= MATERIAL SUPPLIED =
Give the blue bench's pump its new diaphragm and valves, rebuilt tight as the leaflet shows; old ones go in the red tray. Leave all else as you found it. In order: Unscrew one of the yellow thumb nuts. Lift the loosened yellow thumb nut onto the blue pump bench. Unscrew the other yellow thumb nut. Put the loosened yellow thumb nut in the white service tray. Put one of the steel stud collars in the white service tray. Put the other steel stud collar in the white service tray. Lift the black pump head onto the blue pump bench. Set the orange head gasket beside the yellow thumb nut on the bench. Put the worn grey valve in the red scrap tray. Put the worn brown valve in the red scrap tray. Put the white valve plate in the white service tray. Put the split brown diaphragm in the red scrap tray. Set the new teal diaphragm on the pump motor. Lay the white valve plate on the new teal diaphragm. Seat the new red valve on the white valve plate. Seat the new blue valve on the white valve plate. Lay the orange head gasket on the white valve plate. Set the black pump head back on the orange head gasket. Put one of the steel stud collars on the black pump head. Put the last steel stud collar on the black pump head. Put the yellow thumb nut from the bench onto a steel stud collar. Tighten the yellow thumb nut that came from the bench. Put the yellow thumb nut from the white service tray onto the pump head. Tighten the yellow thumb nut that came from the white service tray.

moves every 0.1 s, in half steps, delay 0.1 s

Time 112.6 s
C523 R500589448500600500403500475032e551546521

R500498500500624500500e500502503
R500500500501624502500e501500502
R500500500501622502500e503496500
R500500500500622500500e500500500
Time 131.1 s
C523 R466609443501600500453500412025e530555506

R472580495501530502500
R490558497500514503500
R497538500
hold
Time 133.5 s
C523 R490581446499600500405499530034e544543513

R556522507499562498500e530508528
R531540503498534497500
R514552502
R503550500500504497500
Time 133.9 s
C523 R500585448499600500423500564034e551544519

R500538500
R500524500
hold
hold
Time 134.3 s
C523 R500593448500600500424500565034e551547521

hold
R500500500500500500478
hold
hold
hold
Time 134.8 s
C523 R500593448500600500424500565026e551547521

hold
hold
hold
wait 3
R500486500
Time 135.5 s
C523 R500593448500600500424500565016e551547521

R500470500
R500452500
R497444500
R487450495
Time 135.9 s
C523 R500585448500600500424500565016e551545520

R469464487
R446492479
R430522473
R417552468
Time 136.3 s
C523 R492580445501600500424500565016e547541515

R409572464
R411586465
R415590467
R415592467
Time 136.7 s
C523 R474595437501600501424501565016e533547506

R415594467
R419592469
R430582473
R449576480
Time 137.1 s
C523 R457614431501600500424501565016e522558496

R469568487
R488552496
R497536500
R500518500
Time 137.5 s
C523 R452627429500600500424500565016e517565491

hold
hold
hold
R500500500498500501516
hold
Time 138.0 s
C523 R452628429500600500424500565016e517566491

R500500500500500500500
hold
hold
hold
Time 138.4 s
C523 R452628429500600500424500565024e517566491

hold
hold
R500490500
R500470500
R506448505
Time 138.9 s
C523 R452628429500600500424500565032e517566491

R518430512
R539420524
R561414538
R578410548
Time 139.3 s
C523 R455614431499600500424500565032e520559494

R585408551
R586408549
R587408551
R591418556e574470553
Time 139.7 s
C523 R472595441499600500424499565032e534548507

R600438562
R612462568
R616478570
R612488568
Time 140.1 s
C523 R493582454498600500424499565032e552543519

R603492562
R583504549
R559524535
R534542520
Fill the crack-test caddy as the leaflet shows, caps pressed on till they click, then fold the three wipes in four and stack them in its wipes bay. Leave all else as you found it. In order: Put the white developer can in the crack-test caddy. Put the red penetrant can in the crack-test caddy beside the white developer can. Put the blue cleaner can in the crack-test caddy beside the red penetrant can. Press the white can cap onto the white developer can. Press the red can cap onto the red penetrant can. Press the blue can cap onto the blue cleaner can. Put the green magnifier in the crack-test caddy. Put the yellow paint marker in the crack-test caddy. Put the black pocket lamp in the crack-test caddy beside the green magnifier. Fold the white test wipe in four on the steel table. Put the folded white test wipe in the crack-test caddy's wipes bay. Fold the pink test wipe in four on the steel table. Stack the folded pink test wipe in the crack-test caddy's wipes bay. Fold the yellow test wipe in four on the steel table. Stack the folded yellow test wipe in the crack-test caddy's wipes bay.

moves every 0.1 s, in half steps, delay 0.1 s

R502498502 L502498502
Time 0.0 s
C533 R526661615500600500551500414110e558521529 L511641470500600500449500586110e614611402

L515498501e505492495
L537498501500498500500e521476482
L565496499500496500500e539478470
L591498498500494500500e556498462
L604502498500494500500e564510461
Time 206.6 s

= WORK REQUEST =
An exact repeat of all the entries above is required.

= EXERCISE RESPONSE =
Give the blue bench's pump its new diaphragm and valves, rebuilt tight as the leaflet shows; old ones go in the red tray. Leave all else as you found it. In order: Unscrew one of the yellow thumb nuts. Lift the loosened yellow thumb nut onto the blue pump bench. Unscrew the other yellow thumb nut. Put the loosened yellow thumb nut in the white service tray. Put one of the steel stud collars in the white service tray. Put the other steel stud collar in the white service tray. Lift the black pump head onto the blue pump bench. Set the orange head gasket beside the yellow thumb nut on the bench. Put the worn grey valve in the red scrap tray. Put the worn brown valve in the red scrap tray. Put the white valve plate in the white service tray. Put the split brown diaphragm in the red scrap tray. Set the new teal diaphragm on the pump motor. Lay the white valve plate on the new teal diaphragm. Seat the new red valve on the white valve plate. Seat the new blue valve on the white valve plate. Lay the orange head gasket on the white valve plate. Set the black pump head back on the orange head gasket. Put one of the steel stud collars on the black pump head. Put the last steel stud collar on the black pump head. Put the yellow thumb nut from the bench onto a steel stud collar. Tighten the yellow thumb nut that came from the bench. Put the yellow thumb nut from the white service tray onto the pump head. Tighten the yellow thumb nut that came from the white service tray.

moves every 0.1 s, in half steps, delay 0.1 s

Time 112.6 s
C523 R500589448500600500403500475032e551546521

R500498500500624500500e500502503
R500500500501624502500e501500502
R500500500501622502500e503496500
R500500500500622500500e500500500
Time 131.1 s
C523 R466609443501600500453500412025e530555506

R472580495501530502500
R490558497500514503500
R497538500
hold
Time 133.5 s
C523 R490581446499600500405499530034e544543513

R556522507499562498500e530508528
R531540503498534497500
R514552502
R503550500500504497500
Time 133.9 s
C523 R500585448499600500423500564034e551544519

R500538500
R500524500
hold
hold
Time 134.3 s
C523 R500593448500600500424500565034e551547521

hold
R500500500500500500478
hold
hold
hold
Time 134.8 s
C523 R500593448500600500424500565026e551547521

hold
hold
hold
wait 3
R500486500
Time 135.5 s
C523 R500593448500600500424500565016e551547521

R500470500
R500452500
R497444500
R487450495
Time 135.9 s
C523 R500585448500600500424500565016e551545520

R469464487
R446492479
R430522473
R417552468
Time 136.3 s
C523 R492580445501600500424500565016e547541515

R409572464
R411586465
R415590467
R415592467
Time 136.7 s
C523 R474595437501600501424501565016e533547506

R415594467
R419592469
R430582473
R449576480
Time 137.1 s
C523 R457614431501600500424501565016e522558496

R469568487
R488552496
R497536500
R500518500
Time 137.5 s
C523 R452627429500600500424500565016e517565491

hold
hold
hold
R500500500498500501516
hold
Time 138.0 s
C523 R452628429500600500424500565016e517566491

R500500500500500500500
hold
hold
hold
Time 138.4 s
C523 R452628429500600500424500565024e517566491

hold
hold
R500490500
R500470500
R506448505
Time 138.9 s
C523 R452628429500600500424500565032e517566491

R518430512
R539420524
R561414538
R578410548
Time 139.3 s
C523 R455614431499600500424500565032e520559494

R585408551
R586408549
R587408551
R591418556e574470553
Time 139.7 s
C523 R472595441499600500424499565032e534548507

R600438562
R612462568
R616478570
R612488568
Time 140.1 s
C523 R493582454498600500424499565032e552543519

R603492562
R583504549
R559524535
R534542520
Fill the crack-test caddy as the leaflet shows, caps pressed on till they click, then fold the three wipes in four and stack them in its wipes bay. Leave all else as you found it. In order: Put the white developer can in the crack-test caddy. Put the red penetrant can in the crack-test caddy beside the white developer can. Put the blue cleaner can in the crack-test caddy beside the red penetrant can. Press the white can cap onto the white developer can. Press the red can cap onto the red penetrant can. Press the blue can cap onto the blue cleaner can. Put the green magnifier in the crack-test caddy. Put the yellow paint marker in the crack-test caddy. Put the black pocket lamp in the crack-test caddy beside the green magnifier. Fold the white test wipe in four on the steel table. Put the folded white test wipe in the crack-test caddy's wipes bay. Fold the pink test wipe in four on the steel table. Stack the folded pink test wipe in the crack-test caddy's wipes bay. Fold the yellow test wipe in four on the steel table. Stack the folded yellow test wipe in the crack-test caddy's wipes bay.

moves every 0.1 s, in half steps, delay 0.1 s

R502498502 L502498502
Time 0.0 s
C533 R526661615500600500551500414110e558521529 L511641470500600500449500586110e614611402

L515498501e505492495
L537498501500498500500e521476482
L565496499500496500500e539478470
L591498498500494500500e556498462
L604502498500494500500e564510461
Time 206.6 s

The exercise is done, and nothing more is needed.